Blind bidding – the next logical step in remote mediation



Commercial mediations have been a key factor in UK dispute resolution for more than 20 years. Despite that length of time, the process has not really evolved.  As in many areas of life, COVID-19 has thrust a spotlight on mediation – can it be done differently? People are taking up remote mediation, but that seems to keep all the same ingredients of a standard form mediation, except on Zoom rather than in person. Can we go further?

This article discusses a relatively new concept of "blind-bidding mediation". It is mediation stripped to its barest essentials. It is fast and cheap. It is genuinely innovative. What's more, it works. 

The rules of the game are simple. There is none of the usual paraphernalia associated with mediations – no position statements, no plenary sessions, no one-to-ones, no waiting around, only emails. There are three bidding rounds. If there is a match, the figure is revealed and the process ends in agreement (subject to the terms of a binding settlement document). If there is no match, the parties proceed to round two. If there is still no agreement, then in round three the mediator will either announce a match, or he will say whether the parties are within a specified sum apart (for example £30,000). That is pretty much it.

The parties choose a mediator and a date in the usual fashion. Because the process is so straightforward, we anticipate that there should be much greater availability from popular mediators and also greater freedom to use those mediators who are less known. 

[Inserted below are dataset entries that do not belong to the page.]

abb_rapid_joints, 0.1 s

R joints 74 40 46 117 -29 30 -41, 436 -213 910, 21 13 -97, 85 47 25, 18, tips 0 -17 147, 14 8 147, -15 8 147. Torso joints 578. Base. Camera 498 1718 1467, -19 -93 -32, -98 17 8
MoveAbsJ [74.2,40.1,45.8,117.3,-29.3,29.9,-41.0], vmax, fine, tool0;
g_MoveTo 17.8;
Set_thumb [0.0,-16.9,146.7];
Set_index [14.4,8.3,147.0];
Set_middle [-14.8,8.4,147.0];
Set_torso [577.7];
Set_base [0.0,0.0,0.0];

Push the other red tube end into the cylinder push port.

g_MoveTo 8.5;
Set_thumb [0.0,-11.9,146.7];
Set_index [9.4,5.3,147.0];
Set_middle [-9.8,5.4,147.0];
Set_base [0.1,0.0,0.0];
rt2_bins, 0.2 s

The bids can be inclusive or exclusive of costs, but this must be agreed between the parties beforehand. The process will only really work if there is only one matter in dispute, most obviously money but it could be something else. Of course, it is possible that there could be an overlap, in which case the parties agree in advance what should happen. In our case, we agreed to split the difference.

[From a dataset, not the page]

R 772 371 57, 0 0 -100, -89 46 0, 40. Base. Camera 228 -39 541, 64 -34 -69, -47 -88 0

We first tried out the process a couple of weeks ago. In our case, both the first and second bids were pronounced as no match. It felt unusual bidding in a vacuum, but that encouraged a focus on what the client genuinely wanted to resolve the dispute, without the distraction of what the opponent was offering. On the third bid, the mediator announced that there was no match, but, as if by magic, the parties were sufficiently close that the mediator was able to disclose the bids and we settled shortly after that. The day took an hour or two of our time. The total mediator costs were a few hundred pounds.   

Reflecting on the day, we came up with the following non-exhaustive list of advantages and disadvantages:


  • Considerably cheaper and less time-consuming than a traditional mediation. 
  • Very simple process and as close to a game as dispute resolution can get. Easily understood by clients.
  • Experience shows that some highly experienced defendants are becoming tired of the old-style mediation process and may refuse to attend. This process could be an acceptable alternative to them.
  • Enables the client to focus on the specific aim of a settlement figure.
  • It has a small but growing track record of success.

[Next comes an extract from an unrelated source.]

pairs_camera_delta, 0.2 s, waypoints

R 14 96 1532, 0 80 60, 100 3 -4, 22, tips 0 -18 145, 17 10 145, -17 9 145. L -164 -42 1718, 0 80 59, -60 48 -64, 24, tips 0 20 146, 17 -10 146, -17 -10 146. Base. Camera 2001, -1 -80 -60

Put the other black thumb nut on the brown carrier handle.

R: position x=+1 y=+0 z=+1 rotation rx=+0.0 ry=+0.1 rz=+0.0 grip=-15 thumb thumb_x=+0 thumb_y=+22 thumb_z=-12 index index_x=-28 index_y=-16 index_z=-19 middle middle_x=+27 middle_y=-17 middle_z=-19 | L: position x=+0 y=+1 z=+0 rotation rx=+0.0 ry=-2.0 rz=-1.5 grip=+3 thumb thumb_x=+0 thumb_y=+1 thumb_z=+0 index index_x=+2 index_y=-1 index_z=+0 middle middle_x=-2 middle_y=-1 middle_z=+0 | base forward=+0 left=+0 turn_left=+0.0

  • This is still a relatively new concept and it will take time to see if it is any more or less likely to succeed than a traditional style mediation.
  • The traditional mediation process is there for a reason. This truncated style may lead to a lower success rate (we shall see) because of the steps which have been missed out.
  • It does not easily lend itself to claims which have more than one issue in dispute. The parties will have to decide outside the process what is to happen about costs.
  • It remains to be seen whether the courts will accept the process as sufficiently substantial to avoid the costs consequences of an unreasonable refusal to mediate. That said, there is nothing to stop the parties moving to a mediation if the process does not succeed, since the process creates momentum even if unsuccessful.

Finally, the role of the mediator. It should not be assumed that, despite the ostensibly limited role played by the mediator, the role could be delegated to automated intelligence. We gained tremendous assistance from discussing the case with the mediator in advance. It was also essential that we could trust the integrity of the process by using a trusted human intermediary. Moreover, because of the momentum, even if the process failed, both parties would have been greatly assisted by suggestions from the mediator as to what to do next.

DISCLAIMER: Because of the generality of this update, the information provided herein may not be applicable in all situations and should not be acted upon without specific legal advice based on particular situations.